The emerging view is that iron has had its moment in the sun.
The emerging view is that iron has had its moment in the sun. Photo: Nick Cubbin

After a healthy start to the year, iron ore is certainly now at a more comfortable level than it was nine months ago - when the $US37 a tonne price had had some bearish economists predicting it would move to $US30 or lower by the end of 2016. Even the optimists who at the start of the year were predicting iron ore would sit around $US45 were caught off guard by its gradual improvement this year.

What these experts didn't count on was a steady increase in demand for iron ore from Chinese steelmakers - mostly on the back of some extra stimulus measures from the Chinese government and supply restrictions.

(It was an understandable miscalculation from the commodities economists given the Chinese government has engaged in numerous stimulus measures over the past few years and many of them didn't do much to move the price of commodities it uses for raw materials.)

Now, the emerging view is that iron has had its moment in the sun - that the improvement since the start of the year is not part of a longer lasting rally and that in 2017 and 2018 its price will on average be lower than it is now. This year's gains in these bulk commodities now looks like it was a welcome reprieve not the start of a major upward swing in the cycle.

The view on coal runs similarly in terms of price.
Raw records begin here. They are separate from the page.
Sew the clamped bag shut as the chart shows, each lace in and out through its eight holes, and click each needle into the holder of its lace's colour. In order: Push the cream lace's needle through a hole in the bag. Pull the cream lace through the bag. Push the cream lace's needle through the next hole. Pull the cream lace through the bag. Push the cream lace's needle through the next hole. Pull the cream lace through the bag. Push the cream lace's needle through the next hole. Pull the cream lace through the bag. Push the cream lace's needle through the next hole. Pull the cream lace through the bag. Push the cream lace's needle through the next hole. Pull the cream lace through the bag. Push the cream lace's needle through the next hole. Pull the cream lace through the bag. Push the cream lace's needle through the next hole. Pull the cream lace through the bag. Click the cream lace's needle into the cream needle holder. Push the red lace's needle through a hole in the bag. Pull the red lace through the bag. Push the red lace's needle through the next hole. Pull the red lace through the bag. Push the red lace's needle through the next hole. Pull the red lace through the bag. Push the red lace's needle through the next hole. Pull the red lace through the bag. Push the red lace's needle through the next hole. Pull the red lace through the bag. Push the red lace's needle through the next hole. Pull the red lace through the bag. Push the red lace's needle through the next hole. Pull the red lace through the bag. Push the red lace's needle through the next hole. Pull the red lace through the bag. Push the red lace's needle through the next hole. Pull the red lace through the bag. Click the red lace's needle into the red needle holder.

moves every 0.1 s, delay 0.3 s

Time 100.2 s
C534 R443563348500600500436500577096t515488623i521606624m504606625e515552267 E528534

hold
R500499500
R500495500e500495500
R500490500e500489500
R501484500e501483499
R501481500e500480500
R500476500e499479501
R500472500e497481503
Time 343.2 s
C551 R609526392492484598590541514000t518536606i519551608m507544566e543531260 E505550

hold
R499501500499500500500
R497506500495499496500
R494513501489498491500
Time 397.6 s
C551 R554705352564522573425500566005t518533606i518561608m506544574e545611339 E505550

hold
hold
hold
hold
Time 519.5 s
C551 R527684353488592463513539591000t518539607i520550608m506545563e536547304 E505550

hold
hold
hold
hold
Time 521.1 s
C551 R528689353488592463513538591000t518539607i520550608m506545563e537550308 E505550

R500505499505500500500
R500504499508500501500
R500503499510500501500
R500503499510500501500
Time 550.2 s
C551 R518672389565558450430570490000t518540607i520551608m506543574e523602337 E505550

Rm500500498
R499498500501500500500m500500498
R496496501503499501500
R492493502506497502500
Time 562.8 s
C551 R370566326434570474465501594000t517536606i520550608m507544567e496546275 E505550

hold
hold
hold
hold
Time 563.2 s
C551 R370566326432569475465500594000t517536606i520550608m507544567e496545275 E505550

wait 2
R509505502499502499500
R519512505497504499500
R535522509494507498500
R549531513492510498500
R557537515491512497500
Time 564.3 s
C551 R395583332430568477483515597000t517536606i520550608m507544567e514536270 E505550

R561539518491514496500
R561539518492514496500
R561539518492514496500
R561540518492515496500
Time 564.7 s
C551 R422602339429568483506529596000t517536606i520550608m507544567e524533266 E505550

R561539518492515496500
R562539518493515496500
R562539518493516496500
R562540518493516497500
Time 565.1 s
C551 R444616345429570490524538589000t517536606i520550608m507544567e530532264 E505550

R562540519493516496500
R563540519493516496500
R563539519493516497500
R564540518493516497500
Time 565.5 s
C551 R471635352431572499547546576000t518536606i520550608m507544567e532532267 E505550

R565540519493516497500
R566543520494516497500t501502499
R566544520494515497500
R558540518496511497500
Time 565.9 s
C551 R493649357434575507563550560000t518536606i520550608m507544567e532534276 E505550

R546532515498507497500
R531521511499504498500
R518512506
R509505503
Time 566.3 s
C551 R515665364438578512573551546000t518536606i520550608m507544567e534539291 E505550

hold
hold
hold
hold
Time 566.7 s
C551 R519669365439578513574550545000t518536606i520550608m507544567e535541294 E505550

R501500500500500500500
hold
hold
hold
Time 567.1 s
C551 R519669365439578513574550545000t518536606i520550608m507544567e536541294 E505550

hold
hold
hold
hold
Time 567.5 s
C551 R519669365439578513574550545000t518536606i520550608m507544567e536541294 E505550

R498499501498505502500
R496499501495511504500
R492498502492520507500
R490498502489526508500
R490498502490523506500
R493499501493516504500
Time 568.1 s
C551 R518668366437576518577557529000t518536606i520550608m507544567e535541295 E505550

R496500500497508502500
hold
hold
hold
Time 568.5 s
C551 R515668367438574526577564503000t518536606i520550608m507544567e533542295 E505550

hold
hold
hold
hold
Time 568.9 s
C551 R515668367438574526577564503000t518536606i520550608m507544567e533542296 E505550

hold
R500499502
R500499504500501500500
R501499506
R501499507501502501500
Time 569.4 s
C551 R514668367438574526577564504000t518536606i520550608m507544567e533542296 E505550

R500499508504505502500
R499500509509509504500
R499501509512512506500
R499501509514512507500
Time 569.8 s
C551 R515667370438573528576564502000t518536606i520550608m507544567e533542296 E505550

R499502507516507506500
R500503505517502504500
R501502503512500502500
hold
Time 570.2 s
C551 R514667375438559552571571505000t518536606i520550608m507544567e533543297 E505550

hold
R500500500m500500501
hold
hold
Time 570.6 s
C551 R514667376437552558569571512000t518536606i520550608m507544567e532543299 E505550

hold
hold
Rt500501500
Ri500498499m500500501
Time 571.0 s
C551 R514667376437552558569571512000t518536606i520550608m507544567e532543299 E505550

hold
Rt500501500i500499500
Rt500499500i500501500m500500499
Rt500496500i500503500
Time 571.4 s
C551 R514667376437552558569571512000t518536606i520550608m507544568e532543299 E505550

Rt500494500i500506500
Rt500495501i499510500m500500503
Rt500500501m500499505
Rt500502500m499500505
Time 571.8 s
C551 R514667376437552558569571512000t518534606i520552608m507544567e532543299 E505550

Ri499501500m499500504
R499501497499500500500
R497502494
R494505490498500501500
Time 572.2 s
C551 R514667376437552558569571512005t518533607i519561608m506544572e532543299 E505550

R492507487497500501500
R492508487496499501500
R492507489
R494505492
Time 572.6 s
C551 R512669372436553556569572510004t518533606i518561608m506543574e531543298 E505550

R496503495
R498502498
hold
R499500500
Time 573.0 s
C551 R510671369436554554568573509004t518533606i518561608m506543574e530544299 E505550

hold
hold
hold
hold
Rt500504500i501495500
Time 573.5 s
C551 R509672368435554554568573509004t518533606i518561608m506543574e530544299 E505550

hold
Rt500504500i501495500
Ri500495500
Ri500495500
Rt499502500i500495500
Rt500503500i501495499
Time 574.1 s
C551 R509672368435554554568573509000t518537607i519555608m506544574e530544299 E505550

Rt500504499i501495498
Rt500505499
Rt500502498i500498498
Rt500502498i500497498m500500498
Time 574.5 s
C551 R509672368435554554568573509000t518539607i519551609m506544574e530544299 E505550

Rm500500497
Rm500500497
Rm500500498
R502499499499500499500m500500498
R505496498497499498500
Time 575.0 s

There is a growing chorus of opinion that phenomenal gains this year are over.

The gains in the coal price this year were also the result of decisions made by the Chinese government to reduce the number of coal production days - thus reducing supply.

While this was the biggest factor influencing supply, the demand side was influenced by the same stimulus that affected the iron ore price.

How long coal stays at these heady levels - not seen for more than three years - depends on the extent to which the Chinese government relaxes these production restrictions.

If prices look sustainable, we could see mothballed mines start producing again which in turn would put downward pressure on the price.

There clearly comes a point for the Chinese government where it would not like to see further price gains in coal - which is a major input for its steel mills.

Given the Chinese government's policy decisions on the pace of the country's own economic growth factors and therefore the demand side of the equation, the commodities analysts' crystal balls can be clouded.